En haut de la gamme, le luxe semble donc plus à l’abri des turbulences. C’est aussi le cas sur le marché automobile. Ferrari, par exemple, dispose d’une marge de manœuvre confortable: ses carnets de commandes sont quasiment remplis pour les deux ans à venir et la demande excède généralement les capacités de production. «Lors du récent salon de l’auto de Paris, à la fin du mois d’octobre, le nombre de commandes a dépassé celui des années précédentes», souligne Philippe Leloup, directeur commercial de Ferrari Suisse. On notera tout de même, au passage, que la présentation simultanée du nouveau modèle California a contribué à ces excellents résultats. «Pour l’instant, la crise n’a pas de réel impact sur le nombre de Ferrari vendues en Suisse cette année (environ 280 voitures, ndlr), poursuit Philippe Leloup, mais l’on s’attend à un léger ralentissement sur les ventes de véhicules d’occasion. L’Amérique semble davantage touchée.»

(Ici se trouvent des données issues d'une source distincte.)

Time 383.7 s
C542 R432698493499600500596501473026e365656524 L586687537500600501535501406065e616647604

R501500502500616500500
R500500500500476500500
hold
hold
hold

Chez Porsche, qui évolue sur un segment moins exclusif, la crise financière a apparemment des conséquences plus immédiates: le responsable communication de la firme de Zuffenhausen, Michael Baumann, livre un chiffre saisissant: «En septembre aux Etats-Unis, les ventes ont chuté de 44% par rapport à la même période en 2007; le recul est plus sensible sur les modèles d’entrée de gamme, comme le Boxster ou le Cayman (environ 70’000 francs en Suisse, ndlr) que sur la 911 turbo (plus de 200’000 francs).» Preuve que le très haut de gamme résiste mieux à la tempête.

Quid du marché suisse? De l’avis des garagistes, il tient plutôt bien le choc: «La baisse n’est pas excessive, observe Dominique Roserens, directeur du garage AMAG (concessionnaire Porsche) de Lausanne. Les ventes ont diminué d’environ 8% ces dernières semaines, mais la clientèle traditionnelle est toujours là. En revanche, l’acte d’achat spontané du boursicoteur triomphant se fait très rare ces derniers temps…»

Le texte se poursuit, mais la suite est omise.